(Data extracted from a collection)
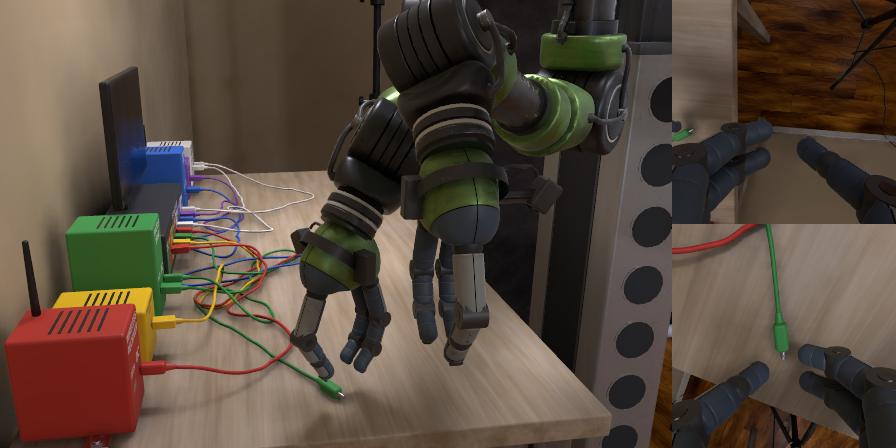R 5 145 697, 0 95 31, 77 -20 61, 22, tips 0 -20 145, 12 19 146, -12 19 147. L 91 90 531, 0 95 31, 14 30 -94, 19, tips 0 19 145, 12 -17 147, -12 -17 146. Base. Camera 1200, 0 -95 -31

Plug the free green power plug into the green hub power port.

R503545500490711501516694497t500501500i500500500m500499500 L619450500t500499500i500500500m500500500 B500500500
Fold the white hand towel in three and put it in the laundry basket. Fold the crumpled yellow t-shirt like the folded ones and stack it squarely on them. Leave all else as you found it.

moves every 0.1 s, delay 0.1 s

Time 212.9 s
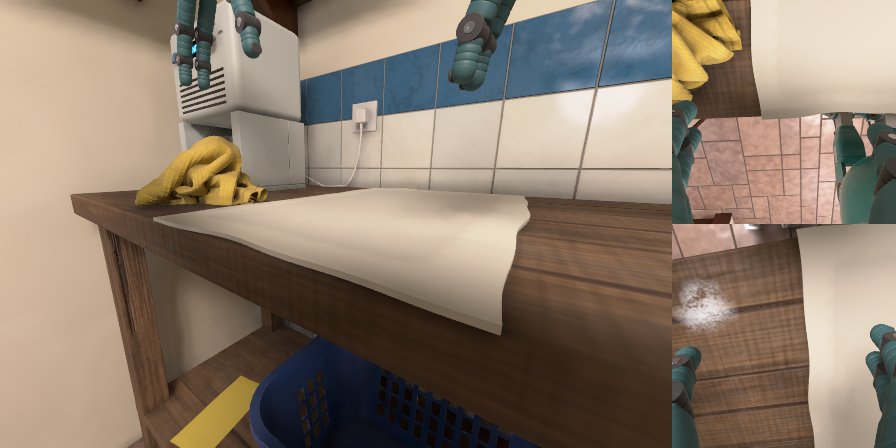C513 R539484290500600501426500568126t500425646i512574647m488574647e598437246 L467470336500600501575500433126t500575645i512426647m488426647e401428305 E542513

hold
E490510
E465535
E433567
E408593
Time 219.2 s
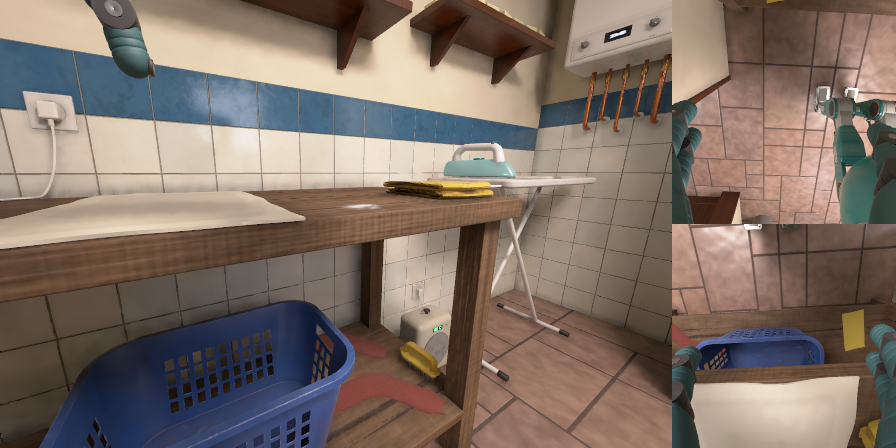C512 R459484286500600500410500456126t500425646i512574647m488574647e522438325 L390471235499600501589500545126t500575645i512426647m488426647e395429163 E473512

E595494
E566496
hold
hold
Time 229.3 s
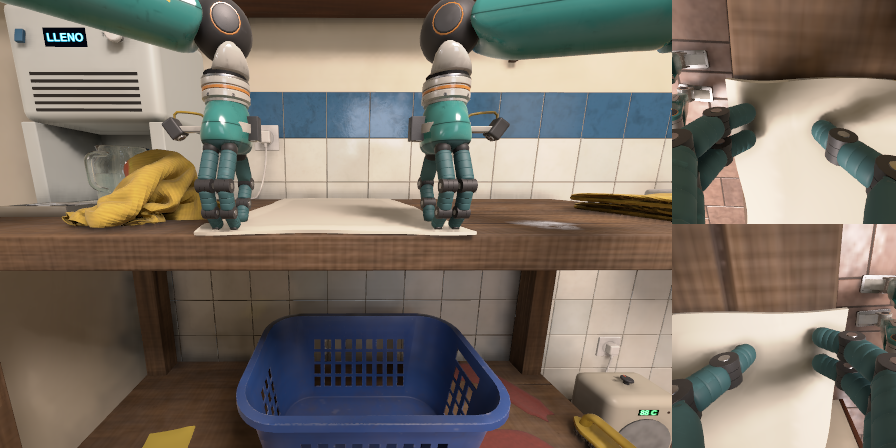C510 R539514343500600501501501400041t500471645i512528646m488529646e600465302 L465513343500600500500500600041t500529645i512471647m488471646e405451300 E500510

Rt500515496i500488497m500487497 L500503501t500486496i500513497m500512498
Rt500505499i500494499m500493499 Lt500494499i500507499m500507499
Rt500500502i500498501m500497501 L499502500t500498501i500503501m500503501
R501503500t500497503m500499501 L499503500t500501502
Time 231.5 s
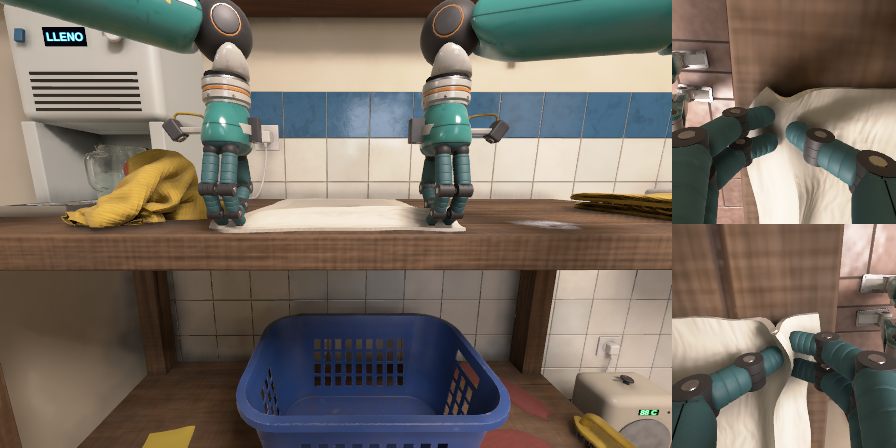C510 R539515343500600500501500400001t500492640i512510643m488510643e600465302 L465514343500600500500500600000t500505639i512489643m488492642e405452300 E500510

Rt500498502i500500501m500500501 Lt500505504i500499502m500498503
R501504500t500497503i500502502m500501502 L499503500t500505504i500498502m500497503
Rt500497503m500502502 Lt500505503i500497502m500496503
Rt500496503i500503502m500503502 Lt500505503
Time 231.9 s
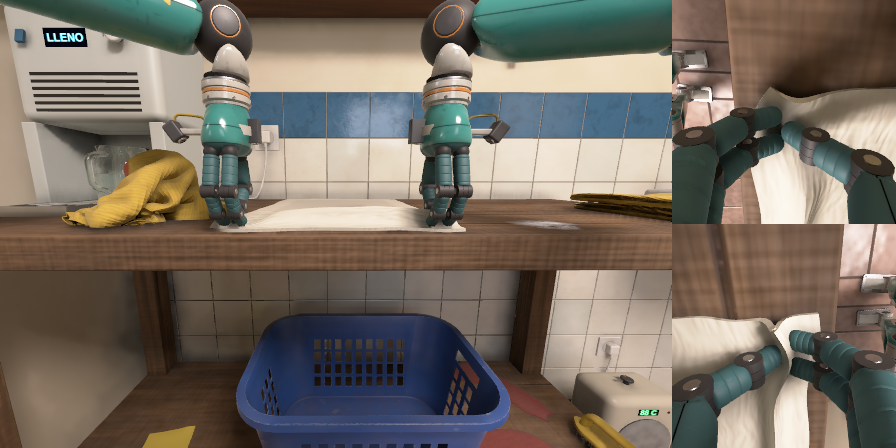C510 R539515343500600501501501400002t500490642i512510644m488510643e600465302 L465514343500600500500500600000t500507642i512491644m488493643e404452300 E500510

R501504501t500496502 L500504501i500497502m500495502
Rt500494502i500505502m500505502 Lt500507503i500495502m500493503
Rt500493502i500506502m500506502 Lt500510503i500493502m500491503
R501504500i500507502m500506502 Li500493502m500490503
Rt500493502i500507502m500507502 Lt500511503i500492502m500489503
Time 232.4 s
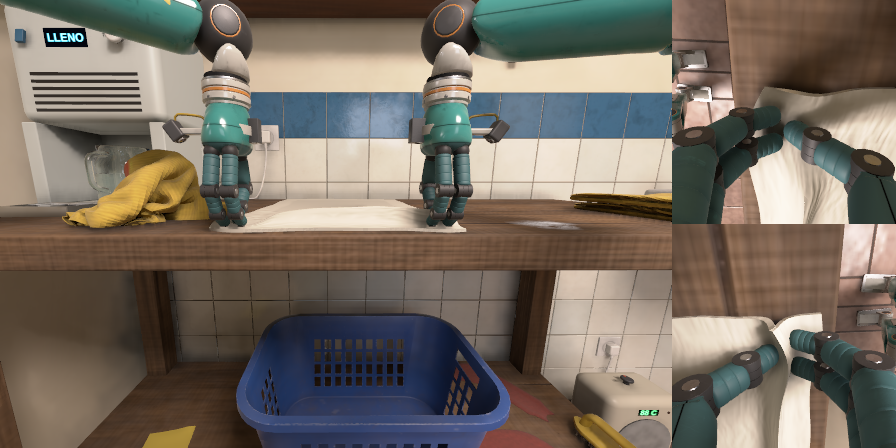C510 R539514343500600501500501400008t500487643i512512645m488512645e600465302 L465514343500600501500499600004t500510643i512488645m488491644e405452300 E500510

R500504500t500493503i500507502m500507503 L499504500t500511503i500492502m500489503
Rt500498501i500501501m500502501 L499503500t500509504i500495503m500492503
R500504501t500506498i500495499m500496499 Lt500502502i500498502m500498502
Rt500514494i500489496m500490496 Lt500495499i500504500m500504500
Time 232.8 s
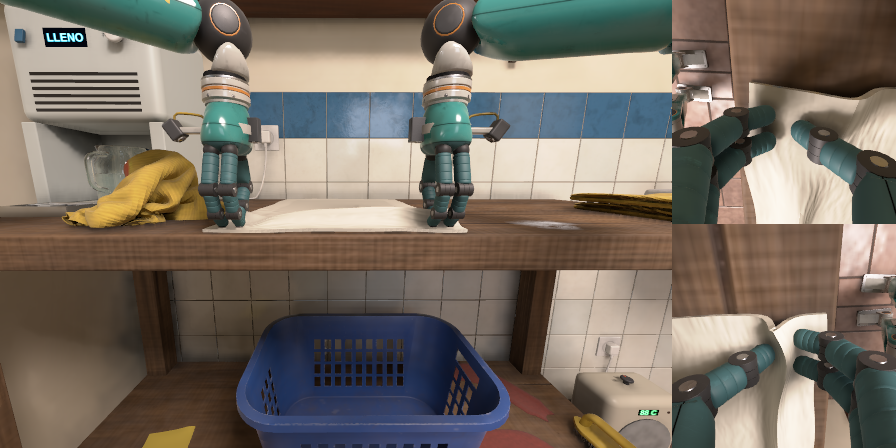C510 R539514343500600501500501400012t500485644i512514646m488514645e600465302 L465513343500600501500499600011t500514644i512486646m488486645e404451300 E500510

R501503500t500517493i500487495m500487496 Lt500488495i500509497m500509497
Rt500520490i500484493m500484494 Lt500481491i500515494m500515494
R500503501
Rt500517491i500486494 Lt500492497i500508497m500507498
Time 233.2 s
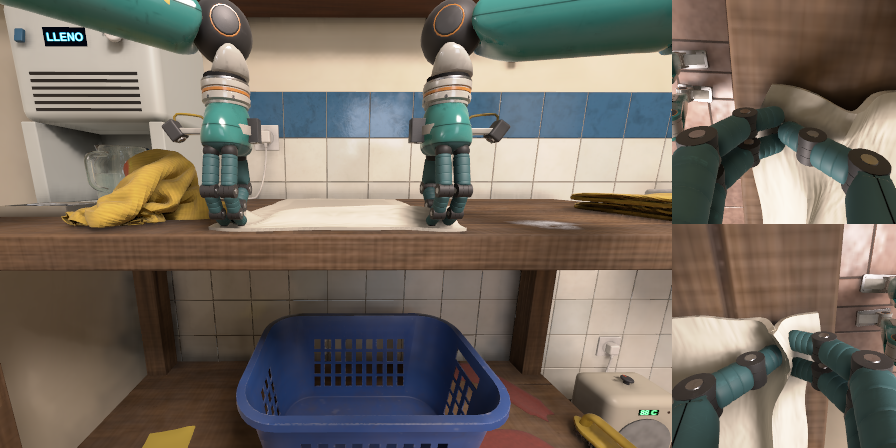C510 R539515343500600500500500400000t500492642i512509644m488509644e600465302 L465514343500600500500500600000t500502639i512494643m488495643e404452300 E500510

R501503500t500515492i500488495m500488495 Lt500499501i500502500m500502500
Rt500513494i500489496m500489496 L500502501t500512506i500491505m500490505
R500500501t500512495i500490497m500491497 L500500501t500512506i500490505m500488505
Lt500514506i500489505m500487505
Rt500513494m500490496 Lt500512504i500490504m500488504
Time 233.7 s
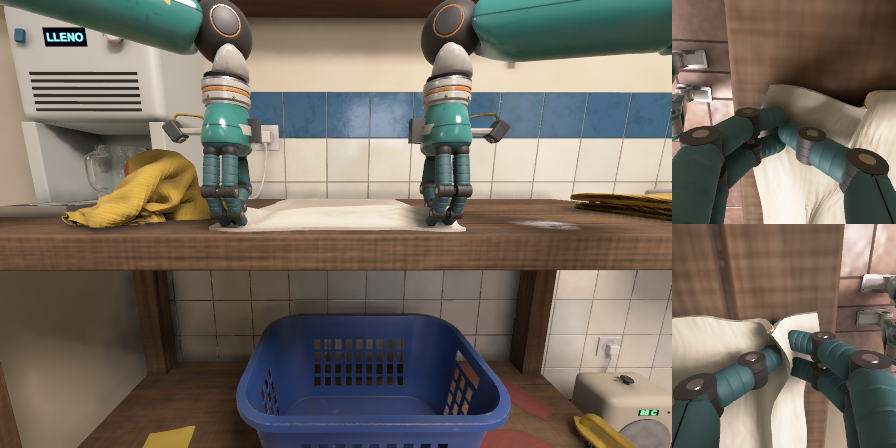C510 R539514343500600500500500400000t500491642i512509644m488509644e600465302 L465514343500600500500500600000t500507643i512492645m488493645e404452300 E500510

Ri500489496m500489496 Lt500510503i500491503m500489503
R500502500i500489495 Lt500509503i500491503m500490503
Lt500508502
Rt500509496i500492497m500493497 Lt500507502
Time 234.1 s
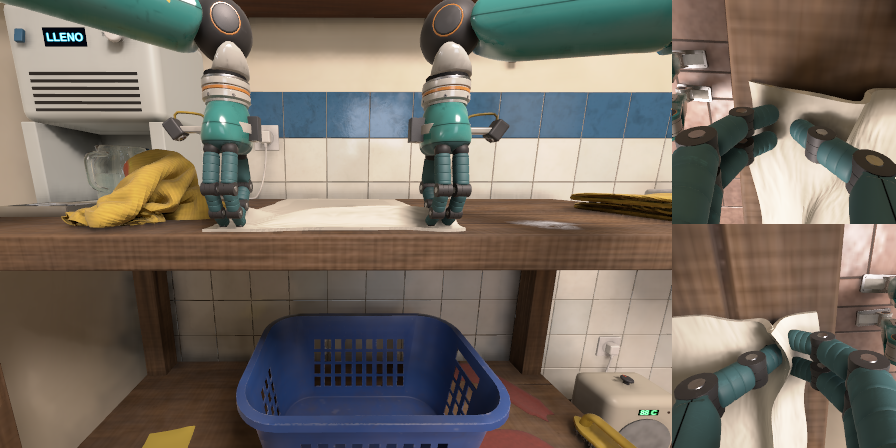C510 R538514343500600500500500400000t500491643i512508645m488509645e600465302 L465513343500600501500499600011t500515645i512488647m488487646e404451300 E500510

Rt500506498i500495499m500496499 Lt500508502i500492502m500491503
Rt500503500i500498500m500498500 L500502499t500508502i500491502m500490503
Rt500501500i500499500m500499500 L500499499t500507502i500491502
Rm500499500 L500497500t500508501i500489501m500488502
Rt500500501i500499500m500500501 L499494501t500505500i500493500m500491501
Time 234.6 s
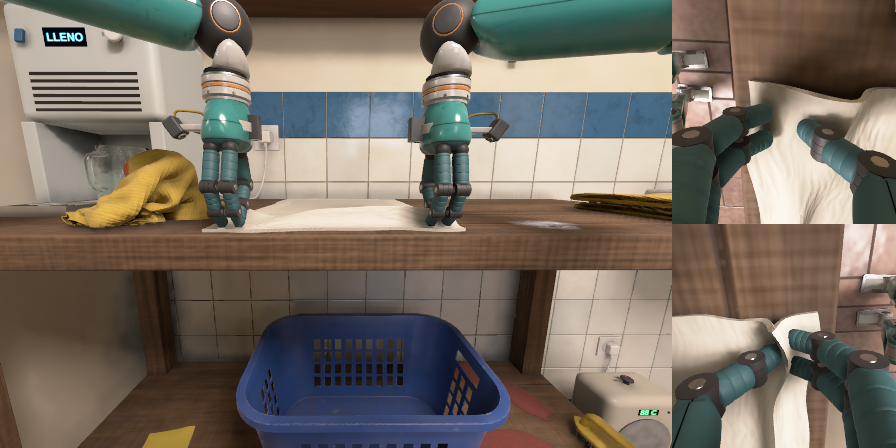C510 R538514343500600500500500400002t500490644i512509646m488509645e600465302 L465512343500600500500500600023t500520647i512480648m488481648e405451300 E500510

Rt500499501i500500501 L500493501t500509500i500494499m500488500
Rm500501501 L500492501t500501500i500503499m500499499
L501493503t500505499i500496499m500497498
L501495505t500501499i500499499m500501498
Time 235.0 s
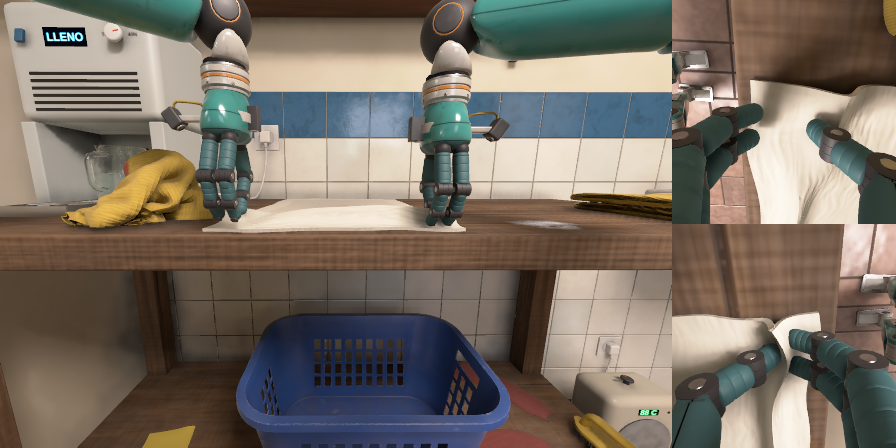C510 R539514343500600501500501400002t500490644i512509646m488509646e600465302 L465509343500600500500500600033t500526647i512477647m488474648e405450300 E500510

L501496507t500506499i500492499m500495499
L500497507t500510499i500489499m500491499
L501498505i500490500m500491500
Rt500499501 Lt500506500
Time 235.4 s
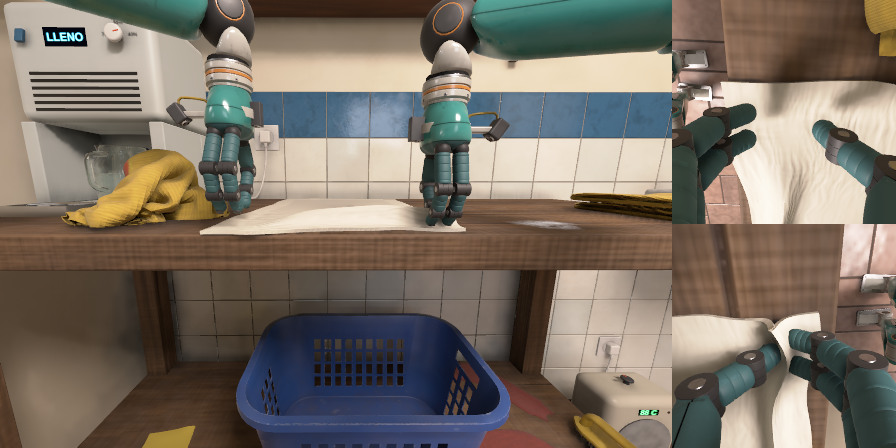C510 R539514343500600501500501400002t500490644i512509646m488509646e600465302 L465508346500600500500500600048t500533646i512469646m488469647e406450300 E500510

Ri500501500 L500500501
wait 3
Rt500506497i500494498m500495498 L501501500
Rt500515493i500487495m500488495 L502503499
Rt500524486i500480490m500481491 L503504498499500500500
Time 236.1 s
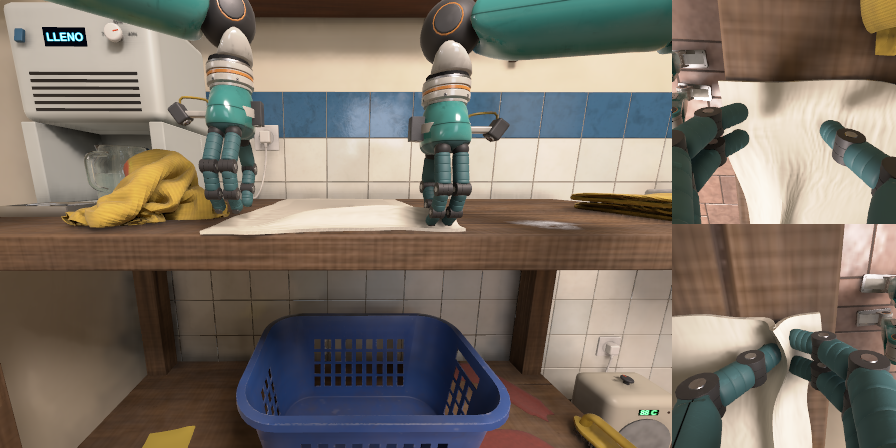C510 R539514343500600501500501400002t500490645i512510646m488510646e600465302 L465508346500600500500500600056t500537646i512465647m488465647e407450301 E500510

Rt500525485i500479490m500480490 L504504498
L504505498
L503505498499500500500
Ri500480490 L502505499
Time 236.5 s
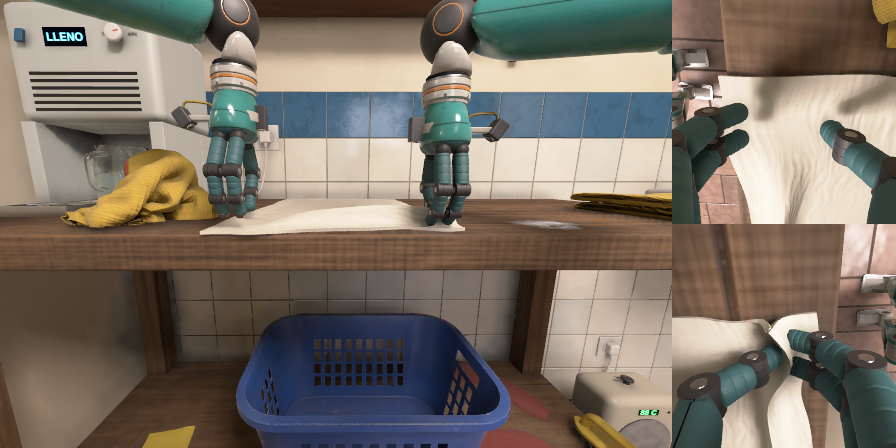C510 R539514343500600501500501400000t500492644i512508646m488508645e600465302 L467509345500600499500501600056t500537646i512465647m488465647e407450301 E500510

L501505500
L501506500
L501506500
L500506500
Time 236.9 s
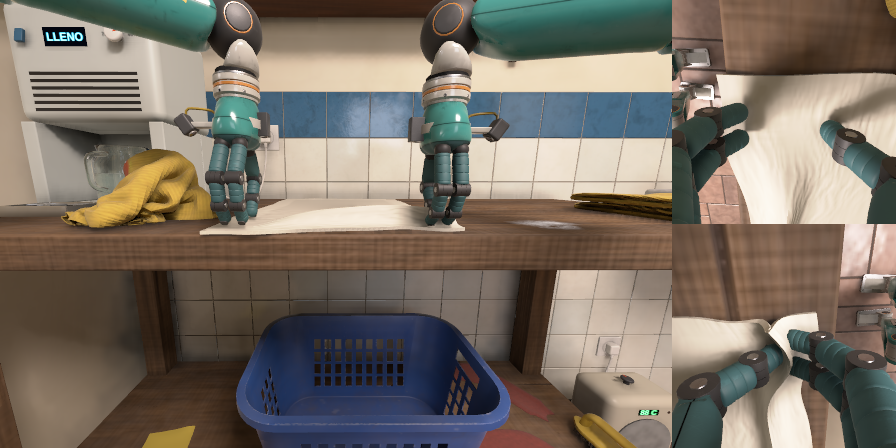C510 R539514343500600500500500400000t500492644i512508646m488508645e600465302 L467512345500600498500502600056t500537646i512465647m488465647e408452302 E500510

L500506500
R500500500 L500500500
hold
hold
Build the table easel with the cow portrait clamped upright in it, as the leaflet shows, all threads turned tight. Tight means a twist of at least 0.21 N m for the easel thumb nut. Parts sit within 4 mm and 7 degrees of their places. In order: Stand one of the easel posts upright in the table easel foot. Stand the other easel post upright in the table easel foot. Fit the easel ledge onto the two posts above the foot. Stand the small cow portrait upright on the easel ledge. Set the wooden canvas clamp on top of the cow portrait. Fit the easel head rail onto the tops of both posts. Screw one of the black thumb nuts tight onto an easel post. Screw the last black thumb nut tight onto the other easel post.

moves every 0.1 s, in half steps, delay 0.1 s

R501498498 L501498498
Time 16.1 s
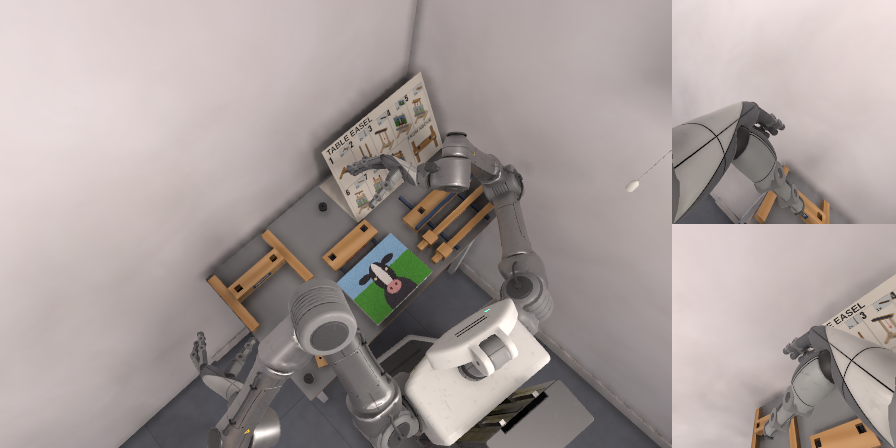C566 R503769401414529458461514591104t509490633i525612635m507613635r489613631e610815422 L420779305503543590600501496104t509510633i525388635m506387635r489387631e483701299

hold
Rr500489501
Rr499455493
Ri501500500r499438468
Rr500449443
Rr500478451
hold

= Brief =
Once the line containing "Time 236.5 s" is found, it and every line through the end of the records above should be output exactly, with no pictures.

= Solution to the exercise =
Time 236.5 s
C510 R539514343500600501500501400000t500492644i512508646m488508645e600465302 L467509345500600499500501600056t500537646i512465647m488465647e407450301 E500510

L501505500
L501506500
L501506500
L500506500
Time 236.9 s
C510 R539514343500600500500500400000t500492644i512508646m488508645e600465302 L467512345500600498500502600056t500537646i512465647m488465647e408452302 E500510

L500506500
R500500500 L500500500
hold
hold
Build the table easel with the cow portrait clamped upright in it, as the leaflet shows, all threads turned tight. Tight means a twist of at least 0.21 N m for the easel thumb nut. Parts sit within 4 mm and 7 degrees of their places. In order: Stand one of the easel posts upright in the table easel foot. Stand the other easel post upright in the table easel foot. Fit the easel ledge onto the two posts above the foot. Stand the small cow portrait upright on the easel ledge. Set the wooden canvas clamp on top of the cow portrait. Fit the easel head rail onto the tops of both posts. Screw one of the black thumb nuts tight onto an easel post. Screw the last black thumb nut tight onto the other easel post.

moves every 0.1 s, in half steps, delay 0.1 s

R501498498 L501498498
Time 16.1 s
C566 R503769401414529458461514591104t509490633i525612635m507613635r489613631e610815422 L420779305503543590600501496104t509510633i525388635m506387635r489387631e483701299

hold
Rr500489501
Rr499455493
Ri501500500r499438468
Rr500449443
Rr500478451
hold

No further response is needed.